COLD ENERGY STORAGE USING HYDRATES

Abstract

The energy demand for space cooling has more than three times in the last three decades, resulting in very large annual CO2 emissions (about 1Gt). The continuous increasing energy demand for space cooling has raised a difficult dilemma on how to improve cooling process energy efficiency. As a result, there is a pressing need to find a PCM that can effectively utilize the cold energy emitted from the industrial sectors for storage and transportation to the required sectors. In the present work, semi-clathrate hydrate is studied as a PCM for cold energy storage for cooling processes. Semi-clathrate hydrates with an appropriate phase change temp. (5-27⁰C) and high dissociation heat (190-220 kJ/kg) stand out as a good candidate for (a) storing and transporting cold energy and (b) improving the energy efficiency of cooling operations synergistically among all PCMs.
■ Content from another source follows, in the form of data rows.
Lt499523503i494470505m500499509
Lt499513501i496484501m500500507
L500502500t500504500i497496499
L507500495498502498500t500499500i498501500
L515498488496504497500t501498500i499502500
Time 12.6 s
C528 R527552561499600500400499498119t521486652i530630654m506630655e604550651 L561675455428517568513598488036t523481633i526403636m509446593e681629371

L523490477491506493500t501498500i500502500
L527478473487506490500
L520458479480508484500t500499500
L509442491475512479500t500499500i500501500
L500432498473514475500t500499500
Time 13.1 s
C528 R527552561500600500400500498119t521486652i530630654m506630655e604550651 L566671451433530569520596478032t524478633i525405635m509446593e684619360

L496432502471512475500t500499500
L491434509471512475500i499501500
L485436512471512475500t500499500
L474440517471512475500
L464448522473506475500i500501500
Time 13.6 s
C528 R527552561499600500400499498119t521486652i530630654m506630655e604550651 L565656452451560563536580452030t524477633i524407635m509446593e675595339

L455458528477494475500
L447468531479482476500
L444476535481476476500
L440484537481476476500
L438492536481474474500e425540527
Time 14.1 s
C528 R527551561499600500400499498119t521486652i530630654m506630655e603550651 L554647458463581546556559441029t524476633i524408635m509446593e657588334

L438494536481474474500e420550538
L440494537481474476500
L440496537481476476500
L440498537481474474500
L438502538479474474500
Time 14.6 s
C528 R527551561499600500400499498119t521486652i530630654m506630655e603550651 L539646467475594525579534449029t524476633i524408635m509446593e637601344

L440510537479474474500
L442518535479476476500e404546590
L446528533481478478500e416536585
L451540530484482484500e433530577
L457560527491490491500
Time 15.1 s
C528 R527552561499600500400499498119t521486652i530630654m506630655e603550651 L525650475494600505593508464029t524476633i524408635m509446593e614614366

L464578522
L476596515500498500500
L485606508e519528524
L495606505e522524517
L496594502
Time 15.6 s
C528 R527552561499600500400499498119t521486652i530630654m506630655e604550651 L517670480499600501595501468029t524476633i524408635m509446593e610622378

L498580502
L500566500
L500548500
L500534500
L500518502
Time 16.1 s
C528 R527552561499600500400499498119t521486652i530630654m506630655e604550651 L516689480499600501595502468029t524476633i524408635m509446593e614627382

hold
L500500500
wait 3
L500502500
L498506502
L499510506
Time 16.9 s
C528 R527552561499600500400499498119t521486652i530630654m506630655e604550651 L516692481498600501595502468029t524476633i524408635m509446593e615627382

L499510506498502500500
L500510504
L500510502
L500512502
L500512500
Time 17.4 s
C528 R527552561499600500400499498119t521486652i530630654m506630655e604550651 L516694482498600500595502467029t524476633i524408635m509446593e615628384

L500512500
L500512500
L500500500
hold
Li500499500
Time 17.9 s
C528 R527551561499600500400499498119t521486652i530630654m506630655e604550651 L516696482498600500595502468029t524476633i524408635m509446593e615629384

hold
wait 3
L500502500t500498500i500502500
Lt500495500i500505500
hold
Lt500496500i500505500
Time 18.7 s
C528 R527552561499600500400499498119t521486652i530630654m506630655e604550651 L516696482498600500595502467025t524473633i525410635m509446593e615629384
Semi-clathrate hydrates resemble gas hydrates, which are made up of water and tiny gases like methane, carbon dioxide, and hydrogen. The ionic compounds are firmly embedded in the cage-like network, and they also form hydrogen bonds with the cage water molecules. It offers better heat transfer properties as compared to ice and eutectic salts. Due to good thermal conductivity, heat storage capacity, and other properties, they are suitable for cooling medium, and they provide numerous advantages over other PCM in terms of cost and environmental aspects. It was found that semi clathrate of TBA, TBP, THF, and some others are more stable than low-pressure applications. It motivates us to find the best semi-clathrate hydrate among several hydrates as PCM for the cooling processes. Present work includes different SCHs properties and providing the best hydrates for cooling applications.